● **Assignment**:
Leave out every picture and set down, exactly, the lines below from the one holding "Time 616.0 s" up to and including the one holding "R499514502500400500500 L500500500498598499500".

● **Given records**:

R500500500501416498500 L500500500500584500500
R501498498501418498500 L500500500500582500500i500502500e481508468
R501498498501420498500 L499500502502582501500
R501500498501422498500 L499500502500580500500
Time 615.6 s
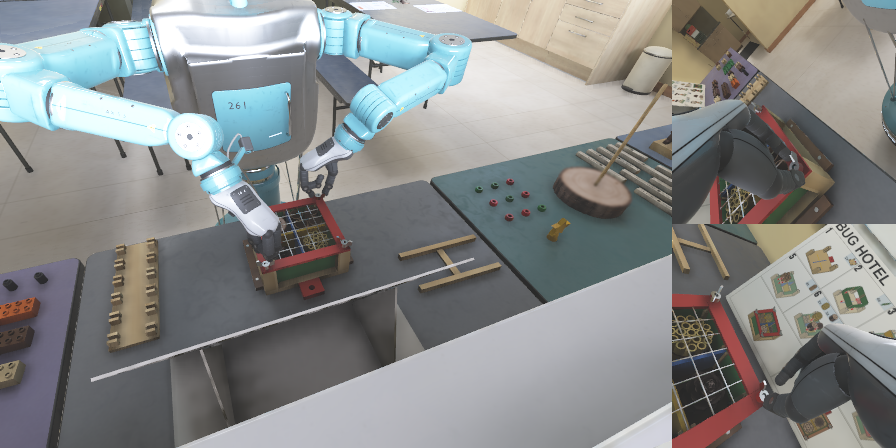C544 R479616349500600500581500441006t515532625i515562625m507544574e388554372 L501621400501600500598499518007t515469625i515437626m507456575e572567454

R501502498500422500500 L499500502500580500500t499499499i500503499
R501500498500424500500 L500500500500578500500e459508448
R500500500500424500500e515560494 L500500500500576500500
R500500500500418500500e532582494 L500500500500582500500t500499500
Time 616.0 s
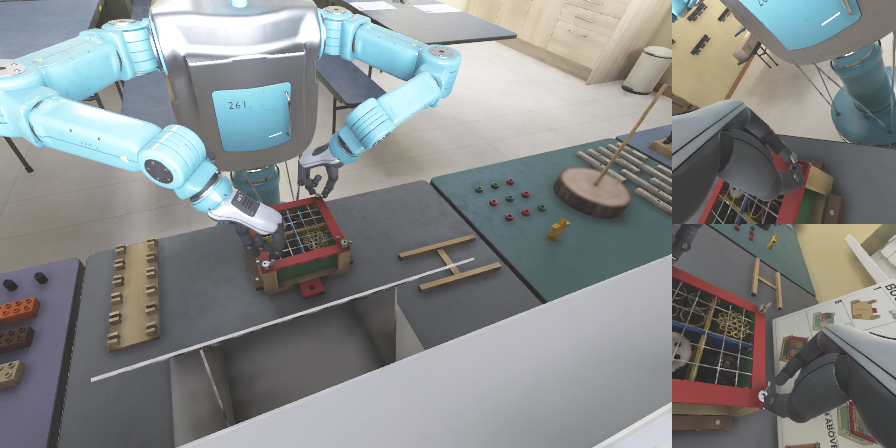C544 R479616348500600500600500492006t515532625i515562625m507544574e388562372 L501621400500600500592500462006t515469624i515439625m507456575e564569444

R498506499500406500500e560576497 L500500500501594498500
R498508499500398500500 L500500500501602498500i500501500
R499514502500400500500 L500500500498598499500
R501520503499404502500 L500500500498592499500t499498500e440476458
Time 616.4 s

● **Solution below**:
Time 616.0 s
C544 R479616348500600500600500492006t515532625i515562625m507544574e388562372 L501621400500600500592500462006t515469624i515439625m507456575e564569444

R498506499500406500500e560576497 L500500500501594498500
R498508499500398500500 L500500500501602498500i500501500
R499514502500400500500 L500500500498598499500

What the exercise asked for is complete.